Исключений немного: вот несостоявшийся художник и преуспевающий фарцовщик Давид, спасаясь от ареста ОБХСС, кидается под колеса и погибает на крупном плане; вот еще один друг героя, получив разносную внутреннюю рецензию, перерезает себе вены битым зеркалом, и камера с великолепной бестактностью приближается к луже крови рядом с зеркальными осколками и долго их разглядывает.
Ну и есть еще Бродский: он гений, причем наверняка гений, так что ему можно. (То, что в этой ситуации хороший писатель Довлатов начинает выглядеть рядом с Бродским, с которым его слишком назойливо уравнивает и сдруживает автор, как Золотухин рядом с Высоцким, столь же неизбежно, сколь и несправедливо.) Но на этом и всё. Чтобы отвлечь Германа-младшего от своего героя, нужна либо какая-нибудь смерть, либо Бродский. Стихии времени, которая и суть кинематографа, и рок персонажа, тут просто нет. И никакая облупленная штукатурка тут не выручит. Она работает, только когда эта стихия есть.
Однако самый грубый, самый разительный ход прибережен под конец. Последний (в фильме) разговор Бродского и Довлатова, первый уходит, второй остается стоять – и на экране возникает титр о дальнейшей судьбе Бродского: и что эмигрирует, и что величайший, и что проживет не очень-то долго. После этого титра неожиданно следует еще один эпизод, с женой-утешительницей, и – снова титр, уже про главного героя: и что эмигрирует, и что выдающийся и популярный, и что проживет еще меньше, о своем признании так и не узнав.

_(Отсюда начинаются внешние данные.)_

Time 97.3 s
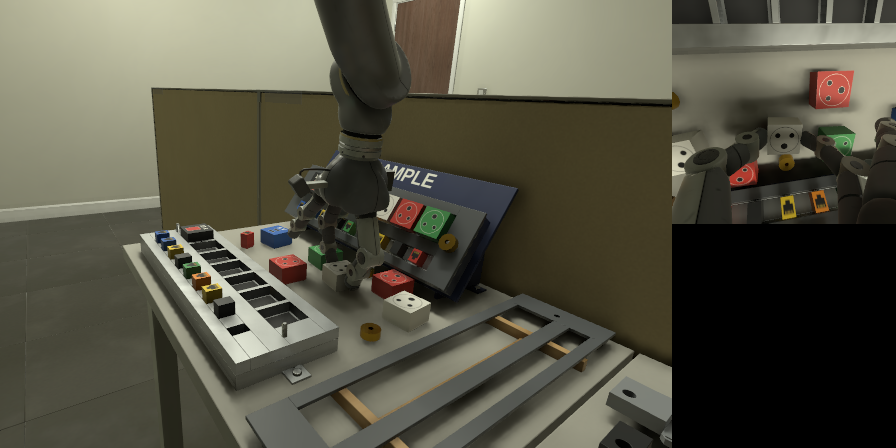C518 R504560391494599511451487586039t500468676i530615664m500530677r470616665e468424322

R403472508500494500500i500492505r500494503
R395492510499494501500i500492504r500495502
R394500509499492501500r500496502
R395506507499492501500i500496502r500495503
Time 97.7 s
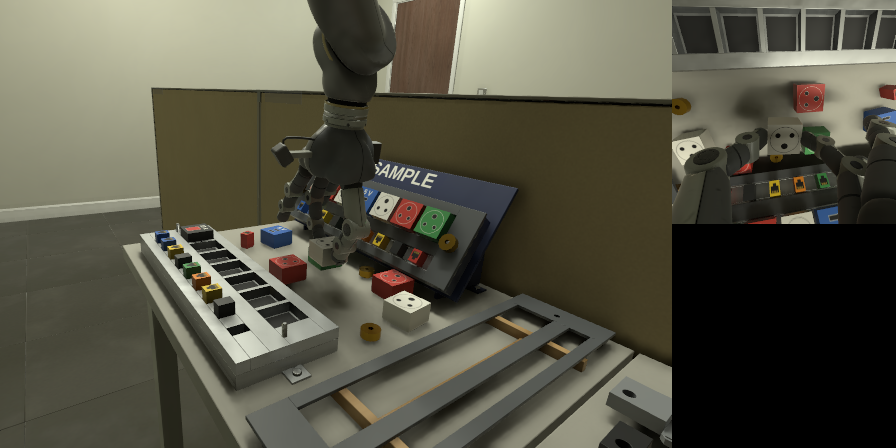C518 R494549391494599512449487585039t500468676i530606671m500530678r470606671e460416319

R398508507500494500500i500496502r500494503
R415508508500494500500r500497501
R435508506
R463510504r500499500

Это не просто странно, не просто глупо – это немножко хамство. По отношению ко всем остальным, кто окружал Довлатова на протяжении всего фильма, но, на свою беду, не Бродский. Автор вроде бы их даже выписывал, делал конкретными, уверял в их таланте, по именам называл, правильные пальто им раздобывал – а как дело дошло до финальных поклонов, выпустил на них лишь главного героя да друга-гения.
Еще раз: если бы титр был один, про Довлатова, все было бы правильно и безупречно – он действительно главный герой фильма, и его дальнейшая судьба действительно бросает обратный свет на прошедший перед зрителем сюжет. Но если титра, вопреки жанру и именному названию фильма, два – ну, значит, есть Довлатов, есть Бродский, а есть все остальные, о которых что и говорить-то. Окружали они, стало быть, наших двух красавцев, помогали чем могли, в меру своих скромных сил. Но ни речи, ни нескольких фраз, ни хоть слезы на дорожку в незнаемое – не стоят.
И не хотелось бы так с плеча формулировать, да приходится: при всех точных деталях, при всей горькой иронии (перенятой автором у Довлатова, но притом изумительно неподдельной), при всех, короче, многочисленных подлинных достоинствах – Герман-младший снял пресловутую «историю успеха». Ну, на русский лад и со всей положенной фактурой: с продымленным отчаянием, с безвременьем, с разговорами за жизнь в отсутствие жизни. Но слишком уж отличаются в его фильме те, кто «состоялся», от тех, кто нет.
Неровный фильм. Не похож на Довлатова. И на реальность тоже.